Таким образом, несмотря на все оговорки, крепостные крестьяне описывались как «рабы» с помощью того же «языка гражданственности», который использовался для мотивации дворян как «свободных» и сознательных граждан. При этом рабство в других странах решительно осуждалось, жестокое обхождение с крестьянами считалось предосудительным, а государство было гото­во вмешиваться в отношения между «свободными» и «рабами», хотя и делало это с неохотой[7]. Аргументы в пользу сохранения «рабства» исходили из того, что различие между «свободным» и «рабом» является условным и для отдельных людей эта граница является проницаемой (и в этом принципиальное отличие от иерархии, основанной на антропологических отличиях).
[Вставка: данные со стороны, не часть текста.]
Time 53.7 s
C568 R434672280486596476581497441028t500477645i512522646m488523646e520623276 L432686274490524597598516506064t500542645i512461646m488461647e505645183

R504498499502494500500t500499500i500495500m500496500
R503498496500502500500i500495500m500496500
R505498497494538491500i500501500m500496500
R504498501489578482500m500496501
Публицистика и литература фиксировали условный характер различий между «свободными» и «рабами». А.П. Сумароков, например, писал — одновременно обращаясь к дворянам как к «первому члену» государства:

А если не ясняй ум барский мужикова,

Так я различия не вижу никакого.

                                  [Сумароков 1957: 189—191]

В силу того, что дворяне являются хорошими гражданами, они наделяются правами и привилегиями; аналогичный аргумент, но с обратным знаком, использовался в отношении крепостных. Именно этому условному характеру «свободы» / «рабства», как мне кажется, Колчин не уделил достаточного внимания в своем анализе.
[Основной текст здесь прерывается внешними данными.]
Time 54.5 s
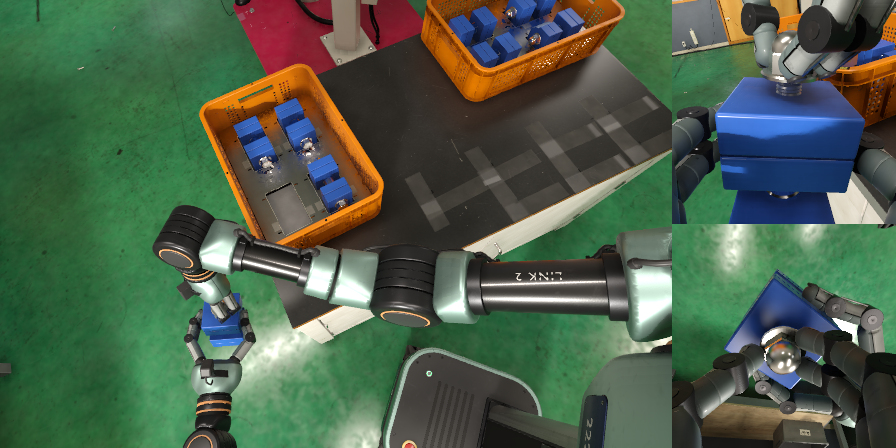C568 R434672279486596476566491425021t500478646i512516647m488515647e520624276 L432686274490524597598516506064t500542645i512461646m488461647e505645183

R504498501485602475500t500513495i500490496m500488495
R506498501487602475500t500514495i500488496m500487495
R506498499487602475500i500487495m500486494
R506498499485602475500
Казалось бы, условный характер неравенства «свободных» и «рабов» должен был облегчить задачу освобождения, поскольку при определенных услови­ях — достижении «рабами» состояния зрелости — принуждению настанет конец. Однако на практике именно признание условного характера различий меж­ду «свободными» и «рабами» делало освобождение исключительно проблемным.

 

3

Можно ли преодолеть бездну неравенства и освободить «раба», превратив его в полноценного гражданина, наделенного необходимыми добродетелями? Поскольку социальная зрелость и сознательность «свободных» граждан сложилась исторически (в том числе — после определенного периода принуждения дворян к службе, как отмечалось в манифесте 1762 года), ясно, что «рабы» не могут достичь уровня «свободных» единомоментно. Это соображение оставалось центральным как для сторонников, так и для противников крепостного права: все они сходились в том, что превращение вчерашних «рабов» в сознательных граждан займет немало времени[8]. Таким образом, чтобы предлагать отмену рабства, нужно было обращаться к иным системам аргументов — моралистическим (рабство жестоко и противоречит морали), экономическим (рабство неэффективно) или националистическим[9].
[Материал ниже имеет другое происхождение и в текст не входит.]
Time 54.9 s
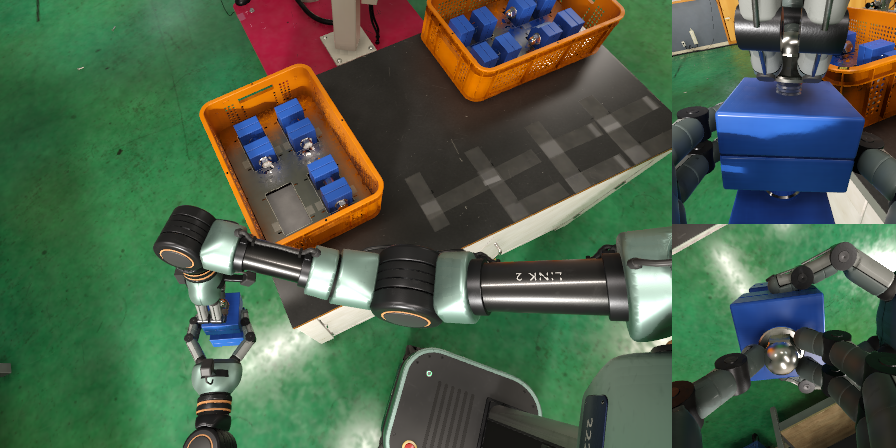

В силу этого я не могу согласиться с выводом П. Колчина, согласно которому и в России, и на Юге США «вне зависимости от разнообразия путей, использовавшихся для защиты неравенства (рас, классов, происхождения, богат­ства, способностей, интеллекта либо моральных качеств), сущностной основой для всех, кто защищал рабство, было признание того, что люди не созданы равными» [Kolchin 1980: 817]. Напротив, российские сторонники «рабства» с легкостью признавали естественное равенство людей; центром аргументации в пользу «рабства» выступало признание того, что неравенство сложилось исторически, под давлением обстоятельств (позволив одним стать добродетельными гражданами, а другим — нет) и поэтому может исчезнуть также только исторически, а не единомоментно. Как я постарался показать выше, именно таким был аргумент Карамзина, которого Колчин представляет сторонником неравенства «от природы»; такими же были аргументы Щербатова и многих, многих других.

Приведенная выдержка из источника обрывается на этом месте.